Ming Lo Moves the Mountain
- Author: Arnold Lobel
- Illustrator: Arnold Lobel
- Cover artist: Arnold Lobel
- Language: English
- Genre: Children's books Picture books
- Publisher: Greenwillow/William Morrow
- Publication date: 1982
- Publication place: United States
- Media type: Print

= Ming Lo Moves the Mountain =

Book by Arnold Lobel

Ming Lo Moves the Mountain is a children's picture book by Arnold Lobel, published in 1982.

==Plot==
A mountain towers over the little house where Ming Lo and his wife live, blocking sunlight and attracting rain. Ming Lo's wife tells Ming Lo that he must move the mountain. They follow the local wise man's advice without success.
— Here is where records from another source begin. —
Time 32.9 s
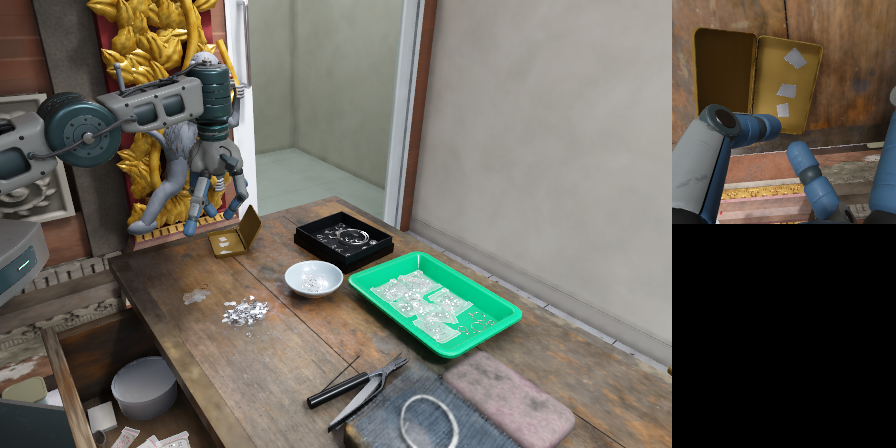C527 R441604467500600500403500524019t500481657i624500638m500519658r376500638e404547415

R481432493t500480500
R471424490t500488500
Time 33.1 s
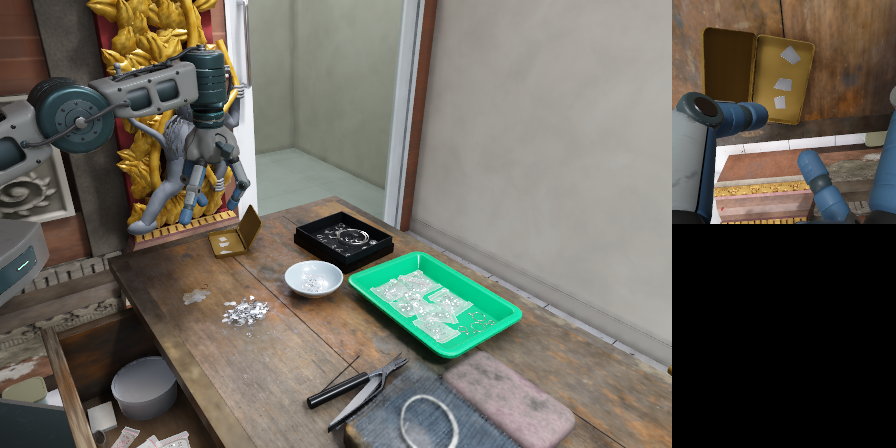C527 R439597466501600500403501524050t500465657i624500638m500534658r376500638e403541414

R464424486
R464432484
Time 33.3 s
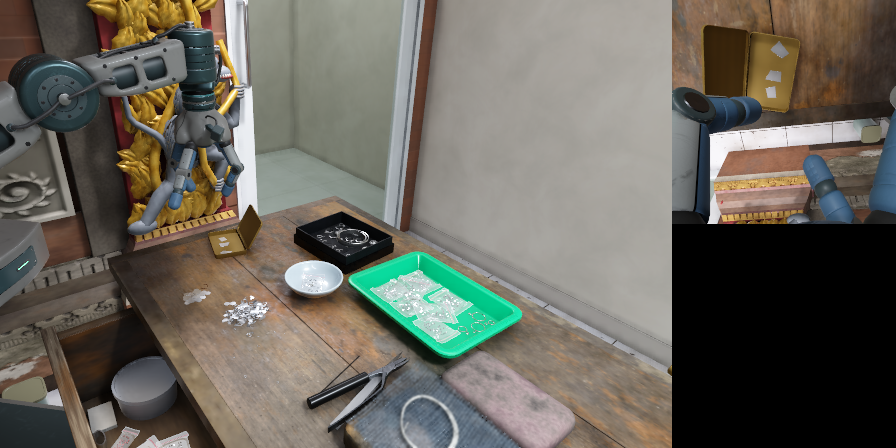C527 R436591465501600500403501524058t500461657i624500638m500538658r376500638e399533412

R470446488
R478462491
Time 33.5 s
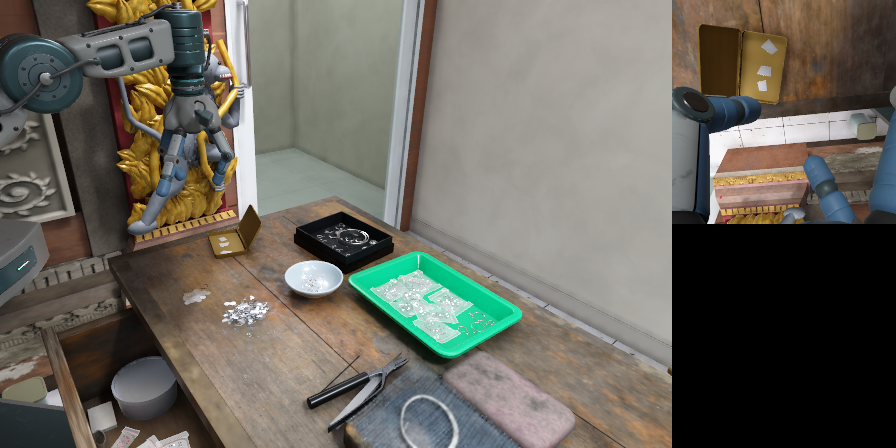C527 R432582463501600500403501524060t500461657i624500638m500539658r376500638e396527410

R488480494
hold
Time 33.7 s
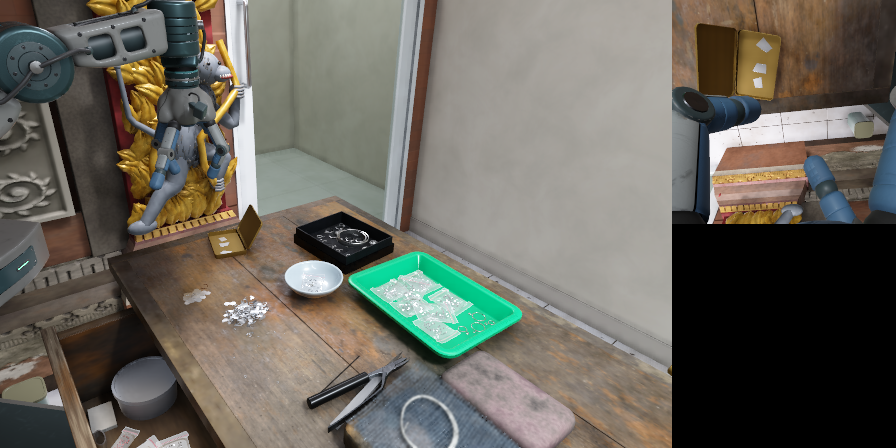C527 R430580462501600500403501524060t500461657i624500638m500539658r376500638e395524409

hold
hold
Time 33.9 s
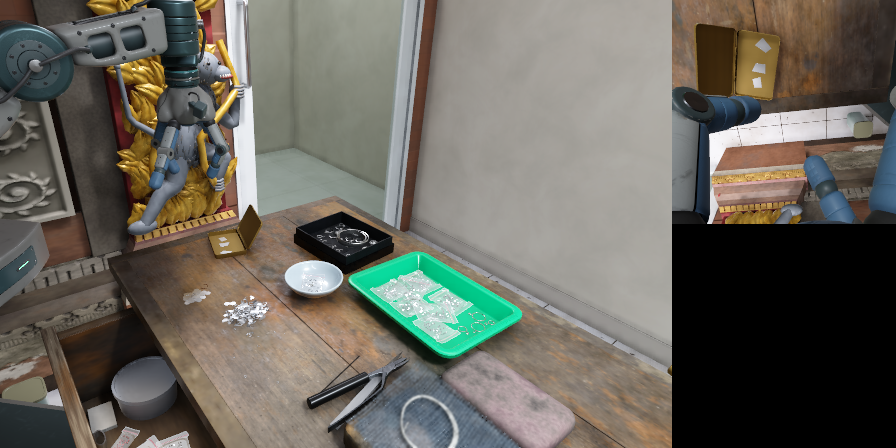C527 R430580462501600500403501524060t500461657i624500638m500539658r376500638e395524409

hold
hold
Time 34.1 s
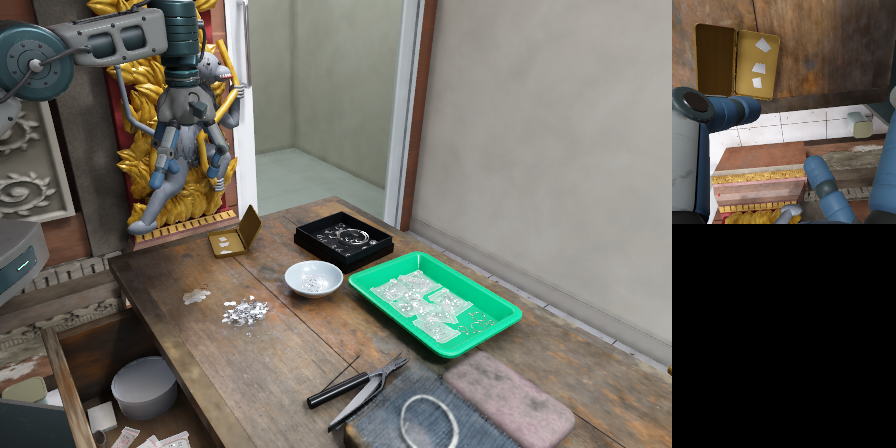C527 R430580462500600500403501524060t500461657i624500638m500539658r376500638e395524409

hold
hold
Finally, he tells them to perform a long dance with closed eyes while carrying all they possess, including the sticks of which their house is built. When they open their eyes, they find that the mountain has moved and happily rebuild their home.

==Reception==
The book is an ALA Notable Children's book. A New York Times review said, "The tone of the story and the look of the book are as inseparable as Ming and the Mrs.: restrained and amusing, a measured dance to the accompaniment of gentle laughter." It is used as a lesson in schools in the book Literacy Instruction for Culturally and Linguistically Diverse Students and the book Great Teaching with Graphic Organizers. The book is also talked about in the book Balancing Acts.